In-Person Attendance: Senate Chambers, UNBC Prince George Campus  

Virtual Attendance: via Microsoft Teams 

Please contact the Office of Graduate Administration for information regarding remote attendance for online defences. 

To ensure the defence proceeds with no interruptions, please mute your audio and video on entry. The meeting will be locked to entry 5 minutes after it begins: please ensure you are on time.  

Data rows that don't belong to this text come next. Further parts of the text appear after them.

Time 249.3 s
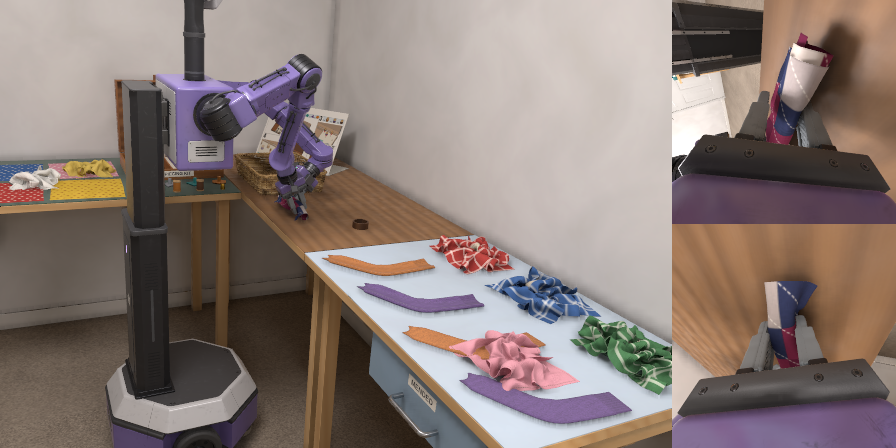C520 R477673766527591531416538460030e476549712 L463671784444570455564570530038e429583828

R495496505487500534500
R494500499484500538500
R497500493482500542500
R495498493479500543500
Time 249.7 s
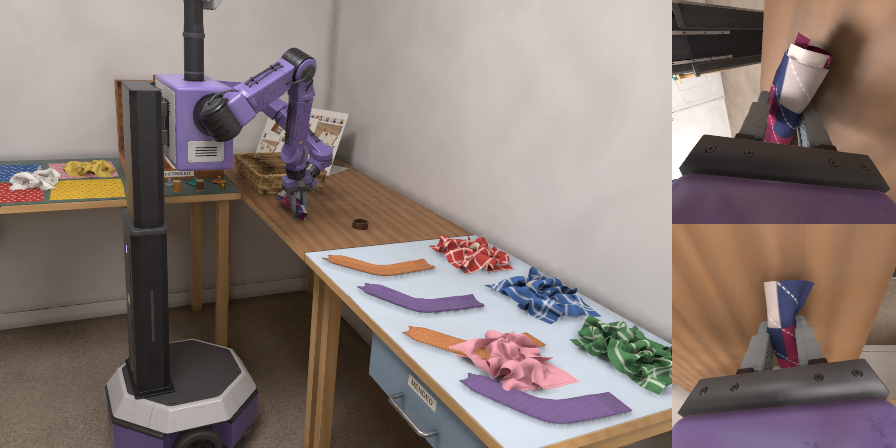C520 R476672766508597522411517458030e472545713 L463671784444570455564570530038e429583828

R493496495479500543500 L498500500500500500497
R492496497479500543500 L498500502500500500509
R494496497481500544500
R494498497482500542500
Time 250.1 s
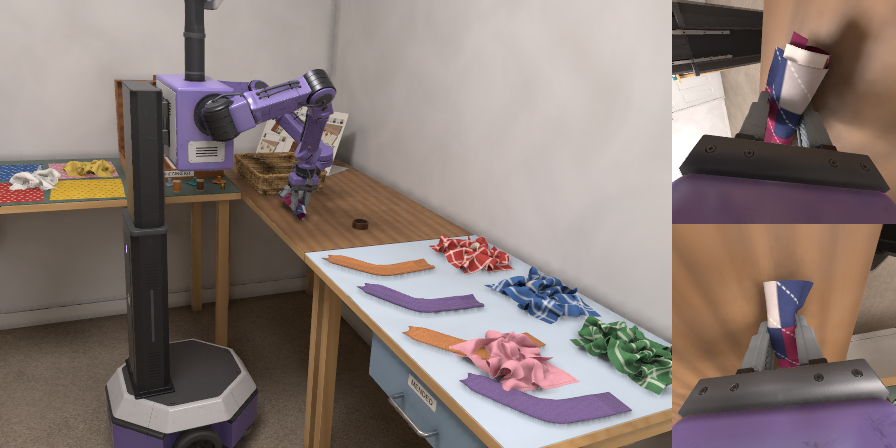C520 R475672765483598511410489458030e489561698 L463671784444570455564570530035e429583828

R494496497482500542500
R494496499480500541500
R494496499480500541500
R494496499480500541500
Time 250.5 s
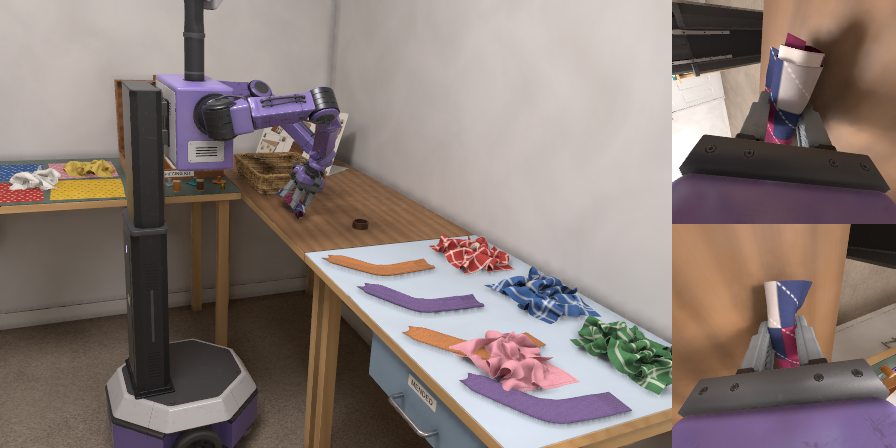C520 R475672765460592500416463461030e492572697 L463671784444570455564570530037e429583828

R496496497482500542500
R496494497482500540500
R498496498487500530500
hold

Thesis entitled: EXPERIMENTAL AND NUMERICAL STUDY OF MECHANICAL AND TIME-DEPENDENT BEHAVIOR IN TIGHT SEDIMENTARY ROCKS FROM BRITISH COLUMBIA SHALE GAS PLAY 

Abstract: 

Mechanical properties (e.g., elastic modulus and hardness) and creep behaviour of tight rocks are critical in geological and engineering applications, particularly in oil and gas extraction. Compared with conventional compression tests, instrumented indentation is a fast, convenient, low-cost, and sample-efficient method for characterizing elastic and creep responses. This work systematically evaluates the applicability of indentation in heterogeneous and anisotropic tight formations from BC shale gas plays by varying load levels and indenter geometry, and it quantifies their influence on measured responses. It also develops an integrated experimental–computational framework that links instrumented indentation to macroscopic stiffness and time-dependent behaviour in tight formation rocks.

The experimental program applies Brinell and Vickers indentation across controlled force ranges and loading cycles, pairing each indent with derived mineral maps and pore metrics from scanning electron microscopy (SEM) and energy-dispersive spectroscopy (EDS) analyses to quantify indenter-tip effects, loading conditions, and mineralogical features. It further conducts micro-indentation creep on multiple tight formations, complemented by multi-stage uniaxial compression (UCS) creep on pre-fractured samples. The numerical program builds axisymmetric finite-element models of compression and indentation with an elastoplastic constitutive model and a Burgers creep model, and a full-factorial analysis of variance is used to quantify rheological sensitivities and to guide calibration. Simulation-informed machine-learning models (a support vector regression (SVM) for bulk modulus and a multi-output network for creep parameters) are trained on large synthetic datasets and evaluated against independent experiments.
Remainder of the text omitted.